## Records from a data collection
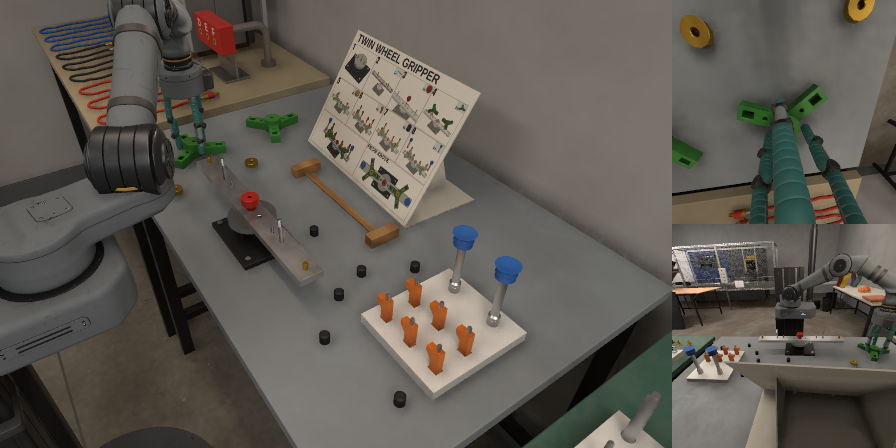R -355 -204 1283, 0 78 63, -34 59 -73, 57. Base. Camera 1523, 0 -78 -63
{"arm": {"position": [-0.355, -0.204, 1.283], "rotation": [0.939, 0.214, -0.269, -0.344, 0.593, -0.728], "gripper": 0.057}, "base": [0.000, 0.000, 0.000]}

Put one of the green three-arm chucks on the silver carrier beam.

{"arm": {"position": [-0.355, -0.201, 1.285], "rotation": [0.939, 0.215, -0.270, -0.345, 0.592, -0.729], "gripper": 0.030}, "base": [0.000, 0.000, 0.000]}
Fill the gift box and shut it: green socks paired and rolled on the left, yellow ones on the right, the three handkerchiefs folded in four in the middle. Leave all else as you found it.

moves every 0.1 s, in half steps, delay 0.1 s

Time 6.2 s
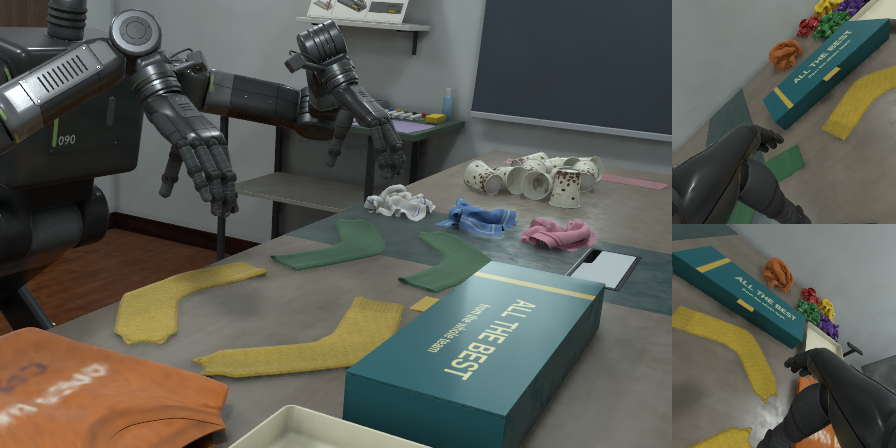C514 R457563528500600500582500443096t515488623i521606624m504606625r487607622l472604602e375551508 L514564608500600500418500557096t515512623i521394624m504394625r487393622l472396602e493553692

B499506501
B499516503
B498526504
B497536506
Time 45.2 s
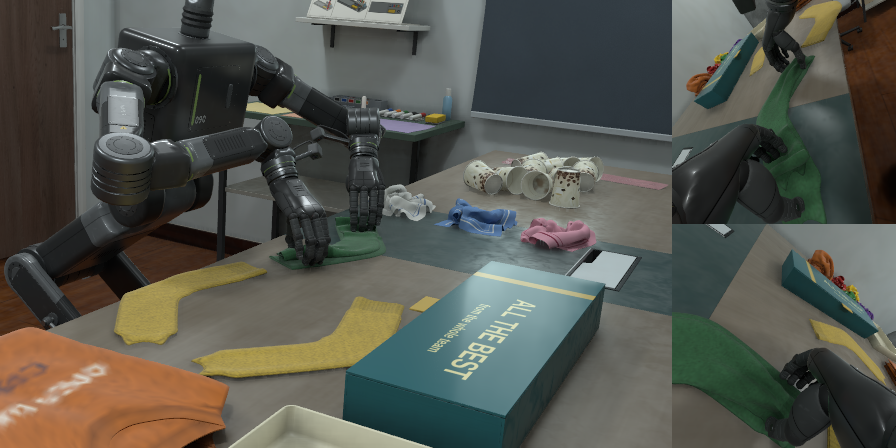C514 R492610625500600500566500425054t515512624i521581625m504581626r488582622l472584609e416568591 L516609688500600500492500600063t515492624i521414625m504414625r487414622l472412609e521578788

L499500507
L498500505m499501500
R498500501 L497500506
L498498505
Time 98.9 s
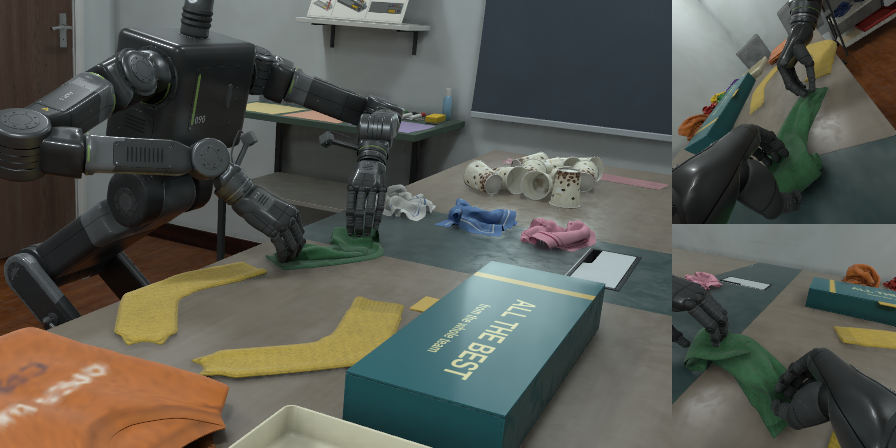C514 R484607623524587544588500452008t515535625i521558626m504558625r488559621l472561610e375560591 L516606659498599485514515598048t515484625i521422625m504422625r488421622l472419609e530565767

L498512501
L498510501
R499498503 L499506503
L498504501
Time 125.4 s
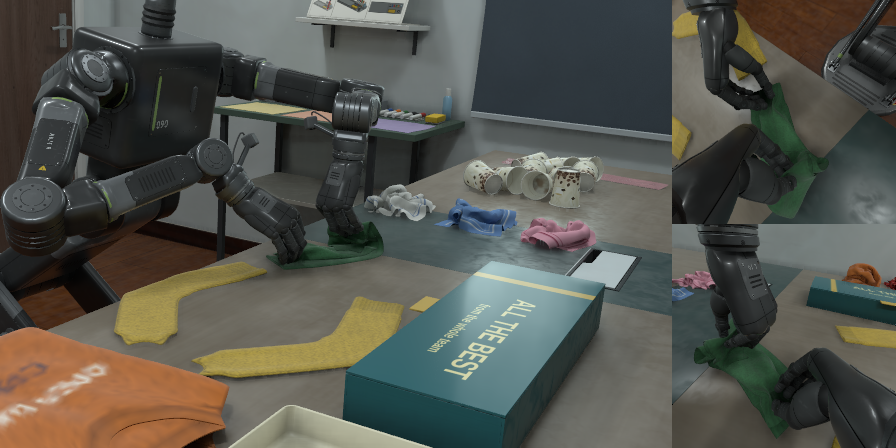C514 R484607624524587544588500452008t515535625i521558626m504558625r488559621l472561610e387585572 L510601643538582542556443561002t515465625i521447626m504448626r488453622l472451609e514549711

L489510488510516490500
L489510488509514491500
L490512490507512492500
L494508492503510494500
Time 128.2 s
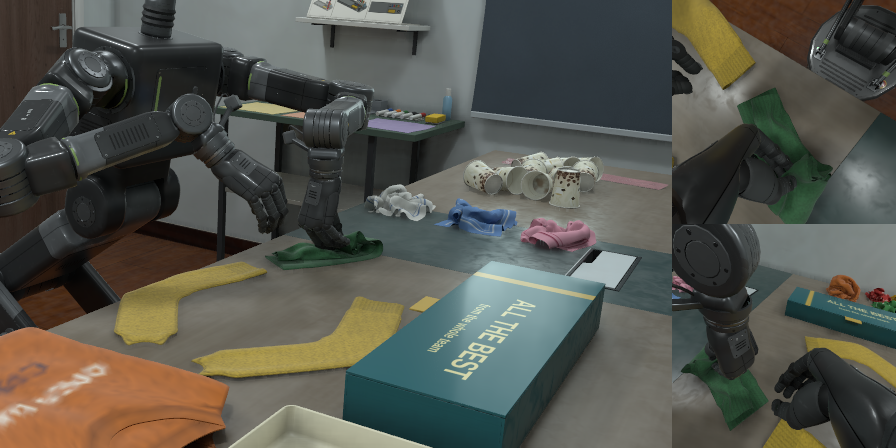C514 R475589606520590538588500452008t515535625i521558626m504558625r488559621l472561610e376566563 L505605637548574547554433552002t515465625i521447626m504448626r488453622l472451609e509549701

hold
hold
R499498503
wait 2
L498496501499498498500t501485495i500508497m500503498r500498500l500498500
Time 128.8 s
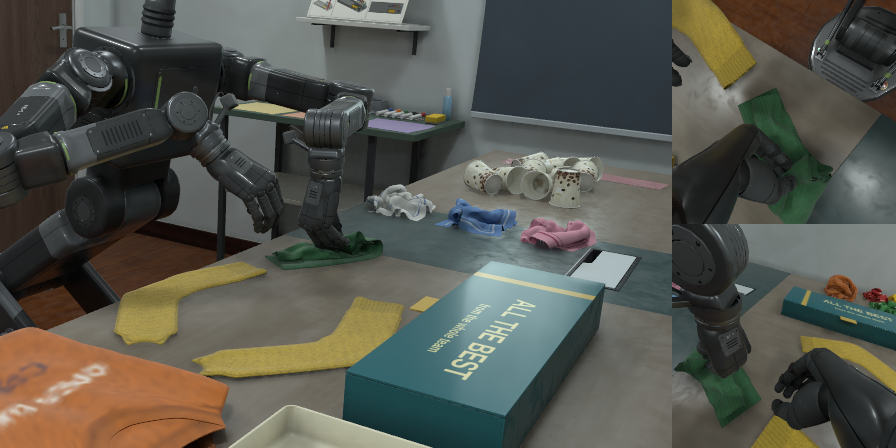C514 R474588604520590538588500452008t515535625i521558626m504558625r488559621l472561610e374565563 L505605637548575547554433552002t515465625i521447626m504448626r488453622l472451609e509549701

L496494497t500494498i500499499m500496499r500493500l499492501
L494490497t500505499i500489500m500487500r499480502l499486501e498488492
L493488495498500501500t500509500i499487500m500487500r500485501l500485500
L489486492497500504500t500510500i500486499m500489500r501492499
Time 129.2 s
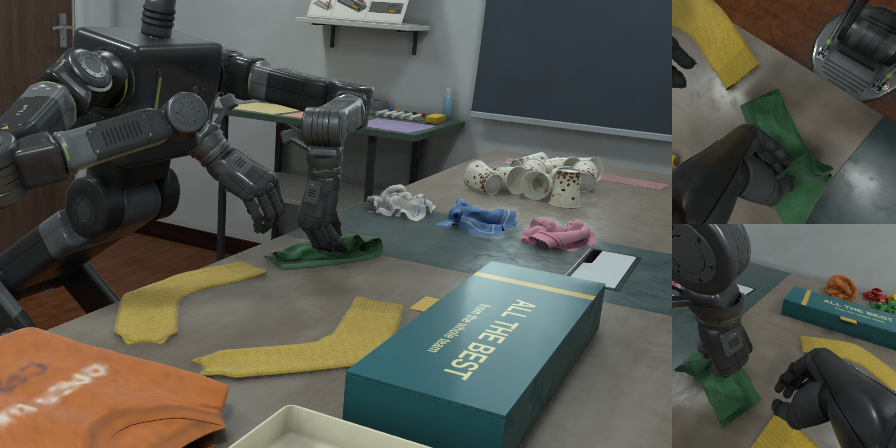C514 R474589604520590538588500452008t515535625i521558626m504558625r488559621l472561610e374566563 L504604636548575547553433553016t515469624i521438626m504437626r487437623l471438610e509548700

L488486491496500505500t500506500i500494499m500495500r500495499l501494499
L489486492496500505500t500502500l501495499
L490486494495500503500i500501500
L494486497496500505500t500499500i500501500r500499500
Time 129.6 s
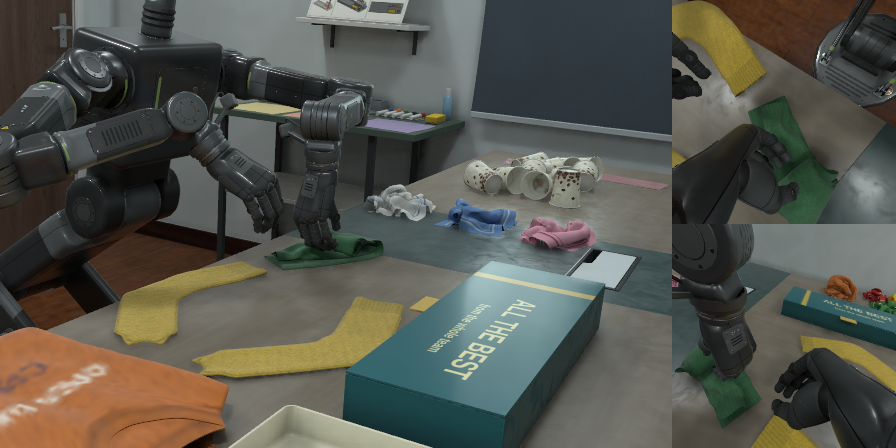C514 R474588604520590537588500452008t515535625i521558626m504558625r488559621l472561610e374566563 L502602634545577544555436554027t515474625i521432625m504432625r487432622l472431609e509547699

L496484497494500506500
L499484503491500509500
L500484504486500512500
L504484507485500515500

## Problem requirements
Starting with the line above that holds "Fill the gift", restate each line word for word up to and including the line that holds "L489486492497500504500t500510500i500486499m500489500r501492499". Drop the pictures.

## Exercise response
Fill the gift box and shut it: green socks paired and rolled on the left, yellow ones on the right, the three handkerchiefs folded in four in the middle. Leave all else as you found it.

moves every 0.1 s, in half steps, delay 0.1 s

Time 6.2 s
C514 R457563528500600500582500443096t515488623i521606624m504606625r487607622l472604602e375551508 L514564608500600500418500557096t515512623i521394624m504394625r487393622l472396602e493553692

B499506501
B499516503
B498526504
B497536506
Time 45.2 s
C514 R492610625500600500566500425054t515512624i521581625m504581626r488582622l472584609e416568591 L516609688500600500492500600063t515492624i521414625m504414625r487414622l472412609e521578788

L499500507
L498500505m499501500
R498500501 L497500506
L498498505
Time 98.9 s
C514 R484607623524587544588500452008t515535625i521558626m504558625r488559621l472561610e375560591 L516606659498599485514515598048t515484625i521422625m504422625r488421622l472419609e530565767

L498512501
L498510501
R499498503 L499506503
L498504501
Time 125.4 s
C514 R484607624524587544588500452008t515535625i521558626m504558625r488559621l472561610e387585572 L510601643538582542556443561002t515465625i521447626m504448626r488453622l472451609e514549711

L489510488510516490500
L489510488509514491500
L490512490507512492500
L494508492503510494500
Time 128.2 s
C514 R475589606520590538588500452008t515535625i521558626m504558625r488559621l472561610e376566563 L505605637548574547554433552002t515465625i521447626m504448626r488453622l472451609e509549701

hold
hold
R499498503
wait 2
L498496501499498498500t501485495i500508497m500503498r500498500l500498500
Time 128.8 s
C514 R474588604520590538588500452008t515535625i521558626m504558625r488559621l472561610e374565563 L505605637548575547554433552002t515465625i521447626m504448626r488453622l472451609e509549701

L496494497t500494498i500499499m500496499r500493500l499492501
L494490497t500505499i500489500m500487500r499480502l499486501e498488492
L493488495498500501500t500509500i499487500m500487500r500485501l500485500
L489486492497500504500t500510500i500486499m500489500r501492499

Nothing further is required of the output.